5.5 Plausibility of the model
In order to check the plausibility of the new developed model, we use the Chi-square test of goodness of fit. Let \({\overset{\lower0.5em\hbox{$\smash{\scriptscriptstyle\frown}$}}{n} _{jk}}\), \({\overset{\lower0.5em\hbox{$\smash{\scriptscriptstyle\frown}$}}{n} _{kj}}\)and \({\overset{\lower0.5em\hbox{$\smash{\scriptscriptstyle\frown}$}}{n} _{0.jk}}\)denote the expected frequencies that can be obtained as \({\overset{\lower0.5em\hbox{$\smash{\scriptscriptstyle\frown}$}}{n} _{jk}}={n_{jk}}{\theta _{j.jk}}\), \({\overset{\lower0.5em\hbox{$\smash{\scriptscriptstyle\frown}$}}{n} _{kj}}={n_{kj}}{\theta _{k.kj}}\) and \({\overset{\lower0.5em\hbox{$\smash{\scriptscriptstyle\frown}$}}{n} _{o.jk}}={n_{o.jk}}{\theta _{o.jk}}\), where \({\theta _{j.jk}}\), \({\theta _{k.jk}}\)and \({\theta _{o.jk}}\) are defined in (5), (6) and (7), respectively. We define the following hypotheses.

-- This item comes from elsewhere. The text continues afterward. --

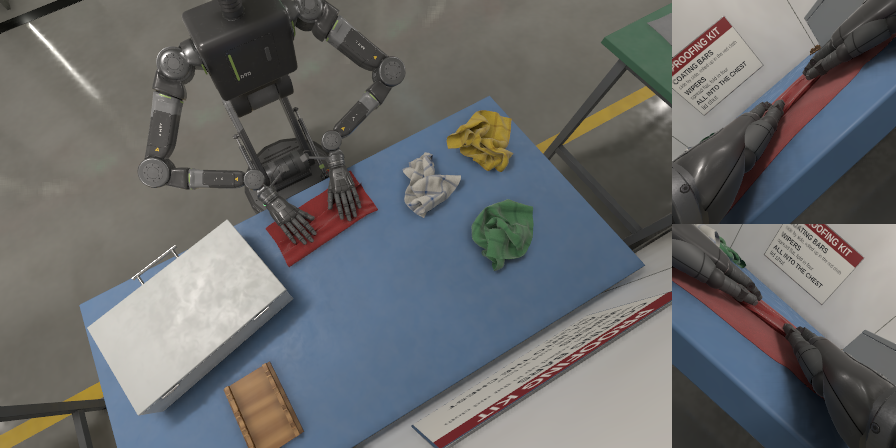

\({\chi ^2}=\sum\limits_{{j<k}}^{5} {\left[ {\frac{{{{\left\{ {{n_{jk}} - {{\overset{\lower0.5em\hbox{$\smash{\scriptscriptstyle\frown}$}}{n} }_{jk}}} \right\}}^2}}}{{{{\overset{\lower0.5em\hbox{$\smash{\scriptscriptstyle\frown}$}}{n} }_{jk}}}}+\frac{{{{\left\{ {{n_{kj}} - {{\overset{\lower0.5em\hbox{$\smash{\scriptscriptstyle\frown}$}}{n} }_{kj}}} \right\}}^2}}}{{{{\overset{\lower0.5em\hbox{$\smash{\scriptscriptstyle\frown}$}}{n} }_{kj}}}}+\frac{{{{\left\{ {{n_{o.jk}} - {{\overset{\lower0.5em\hbox{$\smash{\scriptscriptstyle\frown}$}}{n} }_{ojk}}} \right\}}^2}}}{{{{\overset{\lower0.5em\hbox{$\smash{\scriptscriptstyle\frown}$}}{n} }_{o.jk}}}}} \right]}\) with degrees of freedom, \(m(m - 2)\).
The obtained value of the Chi Square statistic for the Extended Weibull PC model is 7.227, with p-value is 0.94946. So according to decision rule, we conclude that the model under study is plausible and fit for the PC data.